Jordan shut the door behind us, leading me to her kitchen, and she busied herself with making coffee, even though she hadn’t offered me any. She flipped on the kettle, and the sound of it boiling filled the silence. Then Jordan leaned with her hip against the counter and lifted her sad eyes to me.
“What do you mean?” she asked. “The way I see it, it’s all been said and done. We made a mistake, you told Zach about it, Nicole found out, and now, she won’t even talk to me. I’ve tried calling her a hundred times.”
“So did I. She doesn’t want to talk to me, either. Trust me. I tried.”
Jordan sighed, her shoulders slumped, and her voice cracked as she tried to hold back a sob. “What’re we going to do?”
I couldn’t stand it anymore, watching her fall apart and not providing any sort of comfort. Reaching for her, my hands planted on her hips, and I tugged her to me, wrapping my arms around her and holding on tight.
“I don’t know what we’re going to do about Nicole. But do you want to know what I do know?”

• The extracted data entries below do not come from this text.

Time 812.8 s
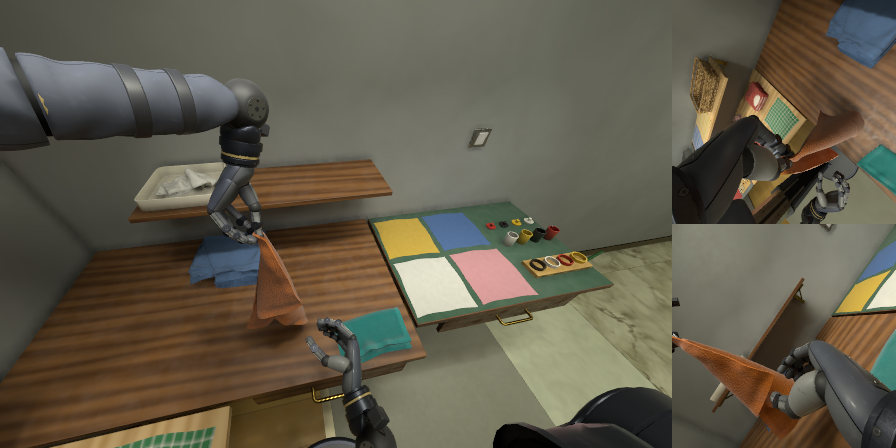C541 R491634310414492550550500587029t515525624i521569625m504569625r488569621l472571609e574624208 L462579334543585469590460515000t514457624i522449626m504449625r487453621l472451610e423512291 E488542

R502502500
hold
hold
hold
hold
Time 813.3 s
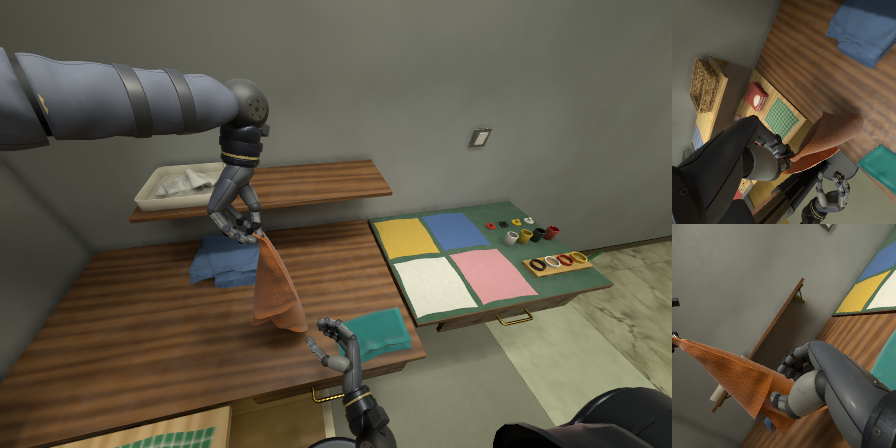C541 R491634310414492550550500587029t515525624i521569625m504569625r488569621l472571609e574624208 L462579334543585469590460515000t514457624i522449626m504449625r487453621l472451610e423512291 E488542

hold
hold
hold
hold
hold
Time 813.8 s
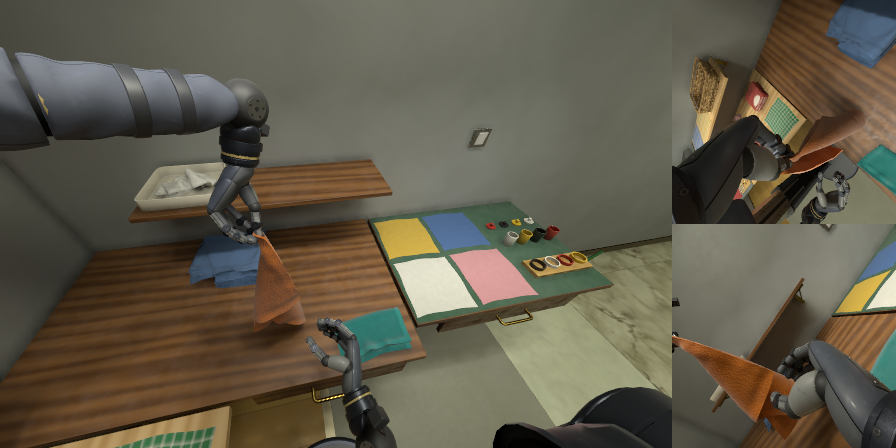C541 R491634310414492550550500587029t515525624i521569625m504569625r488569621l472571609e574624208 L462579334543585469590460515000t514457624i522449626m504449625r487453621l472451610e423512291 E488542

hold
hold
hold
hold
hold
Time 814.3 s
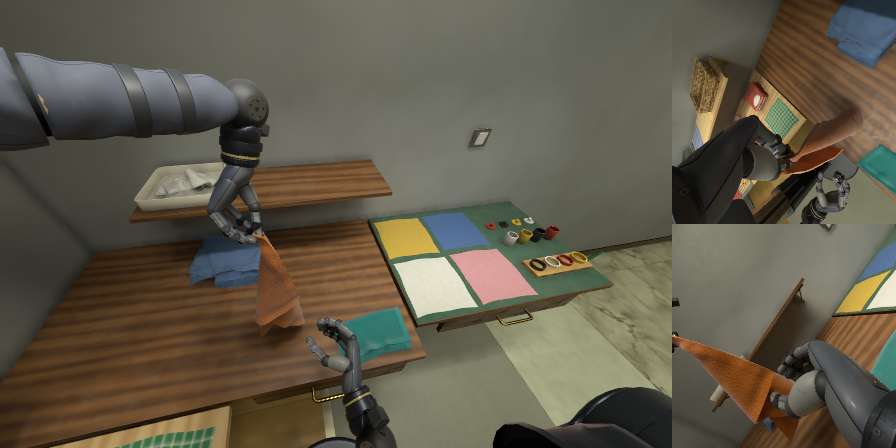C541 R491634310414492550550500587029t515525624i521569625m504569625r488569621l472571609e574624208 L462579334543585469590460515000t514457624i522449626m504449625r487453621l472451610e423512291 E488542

She nodded, her head buried in the crook of my neck. I needed to look into her eyes for this, so I loosened my grip a little and slid a finger under her chin to tilt her head to look up at me. Cupping her face in both of my hands, I stroked her cheekbones lightly with my thumbs. “I know that I like you, Jordan. A lot.”
Her eyes flew wide open, the disbelief in them lodged like an arrow in my heart. I needed her to believe me, to trust me.
“It’s true. There’s something between us. Do you feel it, too? Because if you do, we can get through this. We can weather the storm together. Nicole will come around eventually. She’ll just have to learn to accept it.”
Jordan sucked her lips between her teeth, staring at me dubiously. “I don’t know how I feel, Brad. I thought I did, but now… This is all just so confusing.”